Can someone please tell what is wrong with this piece of code? This code is to sort a set of elements in an array using merge sort.
#include<iostream>
void merge(int arr[], int left, int mid, int right){
int left_ptr = left;
int right_ptr = mid + 1;
int size = right - left + 1;
int temp[size];
int k = left;
while (left_ptr <= mid && right_ptr <= right)
{
if(arr[left_ptr] <= arr[right_ptr]){
temp[k] = arr[left_ptr];
left_ptr++;
k++;
}
else{
temp[k] = arr[right_ptr];
right_ptr++;
k++;
}
}
while (left_ptr <= mid)
{
temp[k] = arr[left_ptr];
left_ptr++;
k++;
}
while (right_ptr <= right)
{
temp[k] = arr[right_ptr];
right_ptr++;
k++;
}
for (int i = left_ptr; i < k; i++)
{
arr[i] = temp[i];
}
}
void mergeSort(int arr[], int left, int right){
int mid;
if (left < right)
{
mid = (right + left)/2;
mergeSort(arr, left, mid);
mergeSort(arr, mid + 1, right);
merge(arr, left, mid, right);
}
}
int main(){
int arr[] = {45,8,9,7,4,58,2,34,2,58};
std::cout << arr << std::endl;
int size = sizeof(arr)/sizeof(int);
mergeSort(arr, 0, size - 1);
for (int i = 0; i < size; i++)
{
std::cout << arr[i] << " ";
}
std::cout << std::endl;
}
I double checked it with many online codes and I see no error... What do you think went wrong? I tried to implement this using an array in-place (something like quick-sort).
Here is a list of things wrong with your code. I'm taking "wrong" broadly here. For each bit of code, my primary criticism is style based not "correctness", where the style aimed for is one that makes correctness easier to spot.
Along the way, one of the style criticisms results in spotting what looks like a bug.
void merge(int arr[], int left, int mid, int right){
You are using int to refer to offsets in an array.
You are using int[] parameters, which is a legacy C syntax for int* arr.
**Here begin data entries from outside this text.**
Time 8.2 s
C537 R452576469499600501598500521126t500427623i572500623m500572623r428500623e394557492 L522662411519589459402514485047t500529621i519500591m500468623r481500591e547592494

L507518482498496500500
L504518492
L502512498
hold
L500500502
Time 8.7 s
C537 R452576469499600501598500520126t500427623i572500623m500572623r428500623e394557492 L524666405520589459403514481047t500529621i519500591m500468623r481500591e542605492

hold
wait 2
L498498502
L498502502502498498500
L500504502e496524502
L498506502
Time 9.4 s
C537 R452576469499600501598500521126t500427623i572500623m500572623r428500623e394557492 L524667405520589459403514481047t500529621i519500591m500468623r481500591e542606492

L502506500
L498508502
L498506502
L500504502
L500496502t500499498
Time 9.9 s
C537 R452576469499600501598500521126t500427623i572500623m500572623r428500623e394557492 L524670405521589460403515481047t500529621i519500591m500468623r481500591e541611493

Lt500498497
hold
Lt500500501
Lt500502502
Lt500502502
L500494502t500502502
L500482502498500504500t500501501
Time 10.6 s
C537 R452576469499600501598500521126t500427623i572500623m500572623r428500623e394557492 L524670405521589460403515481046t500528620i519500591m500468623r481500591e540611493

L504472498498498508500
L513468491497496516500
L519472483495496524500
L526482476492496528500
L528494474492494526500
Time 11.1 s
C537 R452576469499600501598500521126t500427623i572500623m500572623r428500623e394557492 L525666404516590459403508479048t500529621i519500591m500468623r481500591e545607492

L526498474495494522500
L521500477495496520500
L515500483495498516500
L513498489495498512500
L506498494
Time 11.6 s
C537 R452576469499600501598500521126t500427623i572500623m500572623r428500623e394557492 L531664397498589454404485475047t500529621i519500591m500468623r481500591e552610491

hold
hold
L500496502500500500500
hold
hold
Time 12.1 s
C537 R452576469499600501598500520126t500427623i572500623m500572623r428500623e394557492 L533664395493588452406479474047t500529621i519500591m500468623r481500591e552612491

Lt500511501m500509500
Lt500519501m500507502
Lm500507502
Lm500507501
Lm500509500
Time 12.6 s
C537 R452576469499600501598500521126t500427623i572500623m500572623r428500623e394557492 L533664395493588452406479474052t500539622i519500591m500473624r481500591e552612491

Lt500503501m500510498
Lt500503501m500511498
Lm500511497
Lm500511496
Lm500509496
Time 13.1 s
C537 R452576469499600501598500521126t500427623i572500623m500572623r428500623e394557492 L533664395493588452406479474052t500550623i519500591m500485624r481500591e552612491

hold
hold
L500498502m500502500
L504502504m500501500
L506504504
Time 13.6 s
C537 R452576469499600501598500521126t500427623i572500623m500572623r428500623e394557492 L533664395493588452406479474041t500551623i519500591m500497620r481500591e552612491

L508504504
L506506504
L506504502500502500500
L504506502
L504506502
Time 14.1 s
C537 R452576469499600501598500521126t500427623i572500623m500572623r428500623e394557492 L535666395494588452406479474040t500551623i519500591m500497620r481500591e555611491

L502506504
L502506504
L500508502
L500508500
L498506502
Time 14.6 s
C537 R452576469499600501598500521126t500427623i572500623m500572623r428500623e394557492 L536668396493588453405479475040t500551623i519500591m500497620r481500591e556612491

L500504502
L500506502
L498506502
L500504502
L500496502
Use something like std::span instead.
Going on:
int left_ptr = left;
If your goal is to preserve the original arguments and work on copies, make the original arguments const so someone doesn't have to prove they aren't mutated in the body of the function.
int right_ptr = mid + 1;
You have variables called _ptr that aren't pointers.
int size = right - left + 1;
you appear to not be using half-open intervals. Use and learn to use half-open intervals. They are conventional in C++ and they really do get rid of lots of fence-post correcting code.
int temp[size];
This is not compliant C++. Practically, even on compilers that support this, many C++ implementations have much smaller stacks than the memory of arrays you might want to sort. This then results in your code blowing its stack.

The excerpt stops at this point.